Enzyme.jl is an exception because it takes a global analysis of the program it's differentiating (with proper escape analysis etc. passes at the LLVM level) in order to know that any mutation going forward will be reversed during the reverse path, so by the time it gets back to A'*v it knows A will be the same. Higher level ADs could go cowboy YOLO style and just assume the reversed matrix is correct (and it might be a lot of the time), though that causes some pretty major concerns for correctness. The other option is to simply make a full copy of A every time you mutate an element, so have fun if you loop through your weight matrix. The Diffractor.jl near future approach is more like Haskell GHC where it just wants you to give it the non-mutating code so it can try and generate the mutating code when that would be more efficient (https://github.com/JuliaLang/julia/pull/42465).

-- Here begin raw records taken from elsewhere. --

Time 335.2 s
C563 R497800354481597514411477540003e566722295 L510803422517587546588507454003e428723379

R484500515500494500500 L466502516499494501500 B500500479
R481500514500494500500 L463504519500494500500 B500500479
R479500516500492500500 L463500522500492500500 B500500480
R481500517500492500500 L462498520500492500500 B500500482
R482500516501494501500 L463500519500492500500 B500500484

So with forward-mode AD there was an entire literature around schemes of provable safety to perturbation confusion, and I'm surprised we haven't already started seeing papers about provable safety with respect to mutation in higher-level reverse-mode AD. I would suspect that the only reason why it hasn't started is that the people who write type-theoretic proofs tend to be the functional programming pure function folks that tell people to never mutate anyways, so the literature might instead go the direction of escape analysis proofs to optimize immutable array code to (and beyond) the performance of mutation code on commonly mutating applications. Either way it's getting there with the same purpose in mind.